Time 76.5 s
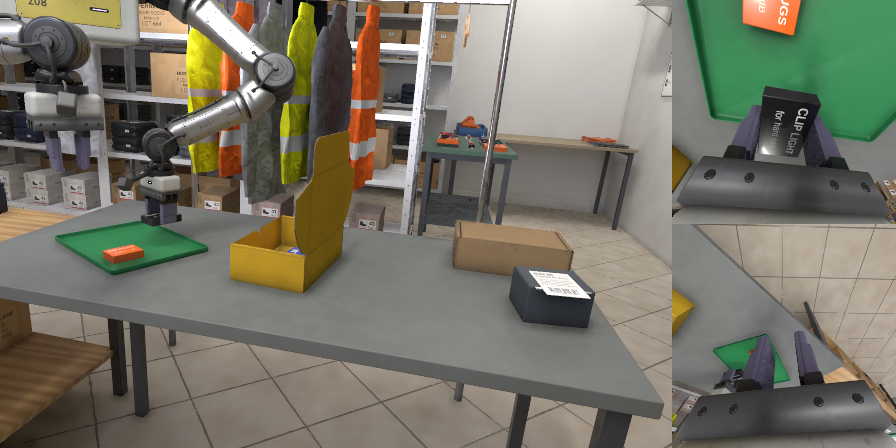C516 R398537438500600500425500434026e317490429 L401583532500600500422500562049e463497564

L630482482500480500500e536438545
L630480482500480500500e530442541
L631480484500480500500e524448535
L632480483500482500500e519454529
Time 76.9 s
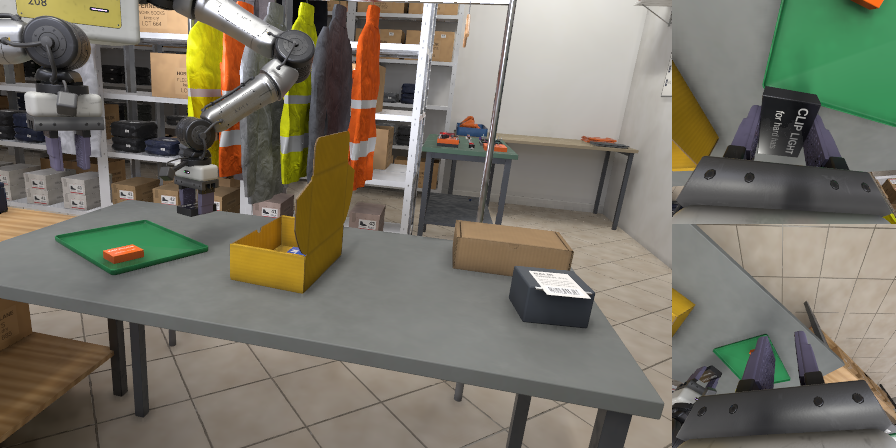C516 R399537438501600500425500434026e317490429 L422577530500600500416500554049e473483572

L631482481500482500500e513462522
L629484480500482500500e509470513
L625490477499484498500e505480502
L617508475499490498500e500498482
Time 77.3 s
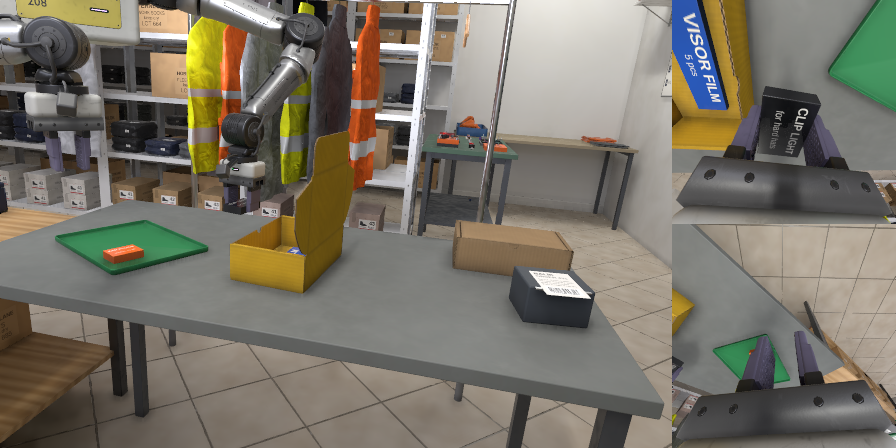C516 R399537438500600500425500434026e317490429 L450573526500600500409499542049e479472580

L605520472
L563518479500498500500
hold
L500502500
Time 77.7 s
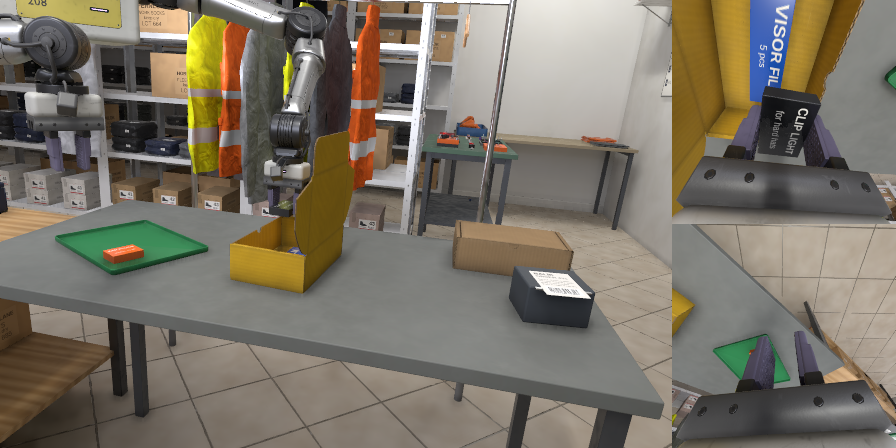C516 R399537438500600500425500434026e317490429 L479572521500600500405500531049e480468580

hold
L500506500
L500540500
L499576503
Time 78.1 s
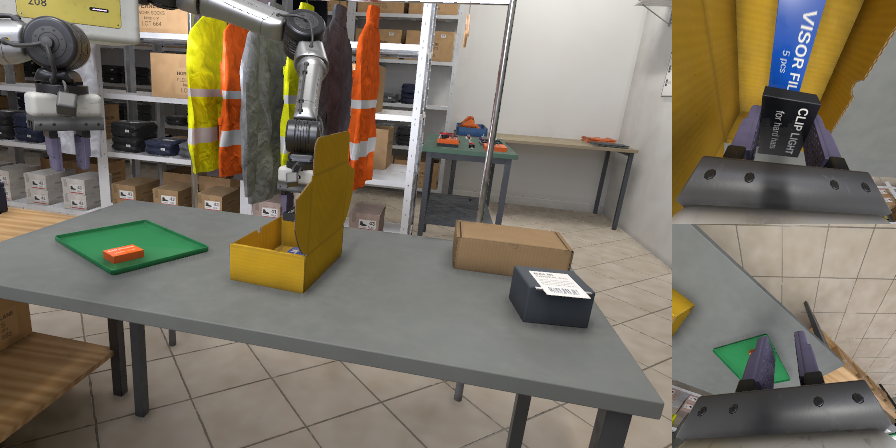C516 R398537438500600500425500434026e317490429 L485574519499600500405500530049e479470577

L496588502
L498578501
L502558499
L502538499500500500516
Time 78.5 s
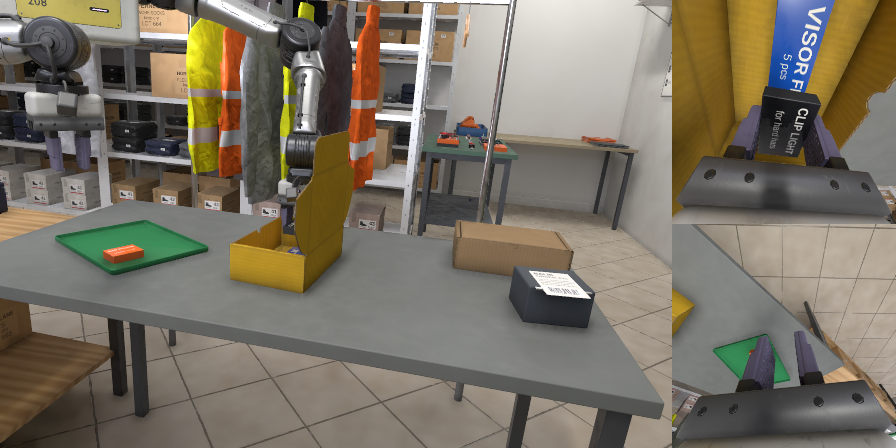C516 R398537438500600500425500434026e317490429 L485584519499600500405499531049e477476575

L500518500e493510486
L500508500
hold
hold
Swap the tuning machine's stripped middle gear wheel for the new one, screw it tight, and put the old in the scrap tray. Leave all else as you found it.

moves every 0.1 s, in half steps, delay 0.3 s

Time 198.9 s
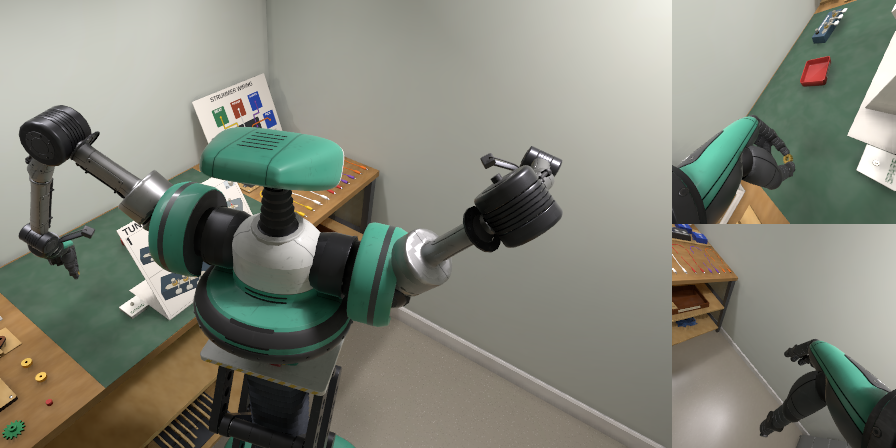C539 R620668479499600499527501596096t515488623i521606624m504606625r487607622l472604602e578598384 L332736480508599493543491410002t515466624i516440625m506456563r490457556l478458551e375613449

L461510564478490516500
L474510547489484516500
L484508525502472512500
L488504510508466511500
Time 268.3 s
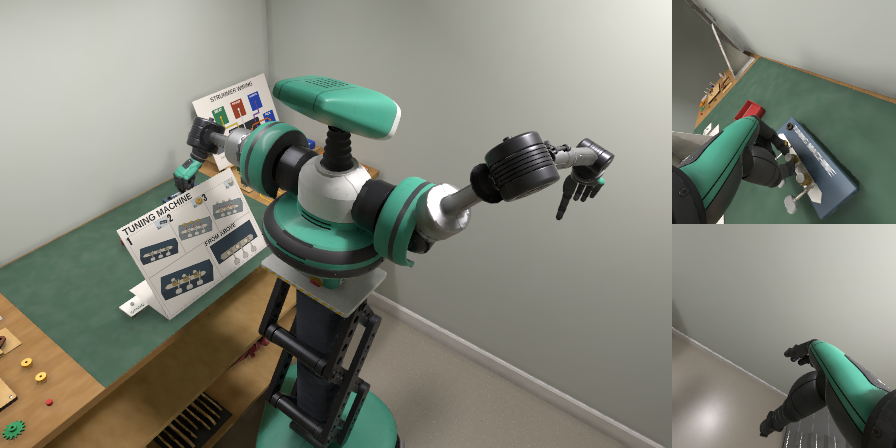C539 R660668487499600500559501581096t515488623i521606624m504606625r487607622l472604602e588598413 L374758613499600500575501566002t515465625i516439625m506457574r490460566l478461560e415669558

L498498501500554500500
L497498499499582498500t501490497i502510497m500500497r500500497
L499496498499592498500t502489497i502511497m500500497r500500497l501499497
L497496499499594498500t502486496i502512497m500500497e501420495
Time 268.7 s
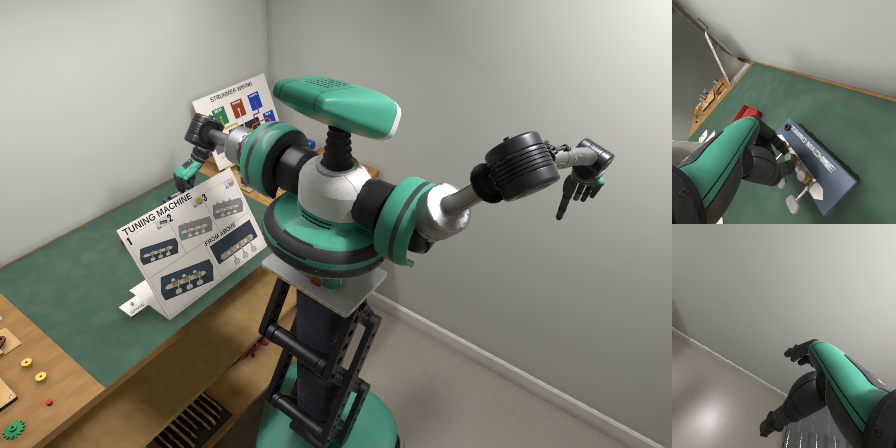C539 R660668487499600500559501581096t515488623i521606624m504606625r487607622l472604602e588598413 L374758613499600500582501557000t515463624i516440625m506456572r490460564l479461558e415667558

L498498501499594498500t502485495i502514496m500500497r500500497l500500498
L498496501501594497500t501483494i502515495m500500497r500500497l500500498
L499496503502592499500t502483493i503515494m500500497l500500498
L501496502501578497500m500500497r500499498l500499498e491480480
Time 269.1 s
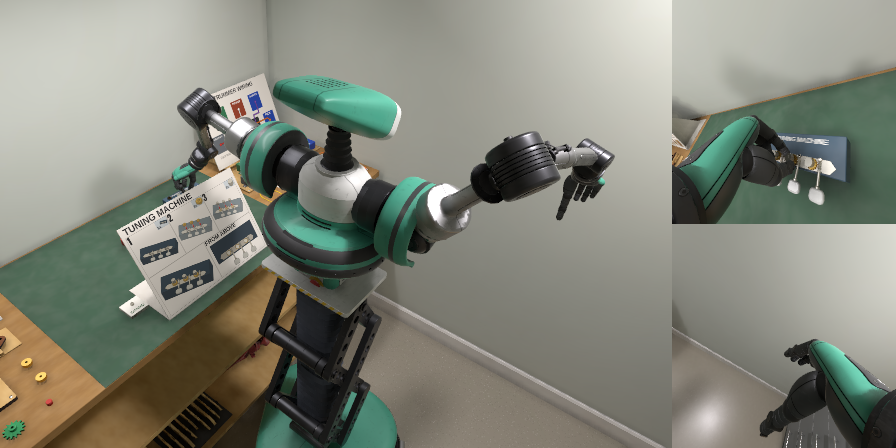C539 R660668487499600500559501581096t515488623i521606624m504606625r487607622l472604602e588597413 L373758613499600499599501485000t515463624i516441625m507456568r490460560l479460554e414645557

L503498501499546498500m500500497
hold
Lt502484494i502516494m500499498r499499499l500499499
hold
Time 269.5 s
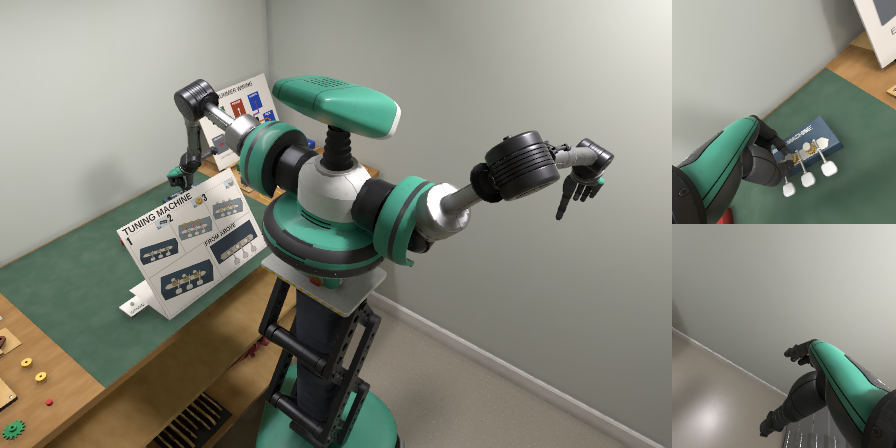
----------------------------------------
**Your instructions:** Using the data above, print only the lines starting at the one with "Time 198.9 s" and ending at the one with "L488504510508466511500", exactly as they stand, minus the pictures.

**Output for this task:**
Time 198.9 s
C539 R620668479499600499527501596096t515488623i521606624m504606625r487607622l472604602e578598384 L332736480508599493543491410002t515466624i516440625m506456563r490457556l478458551e375613449

L461510564478490516500
L474510547489484516500
L484508525502472512500
L488504510508466511500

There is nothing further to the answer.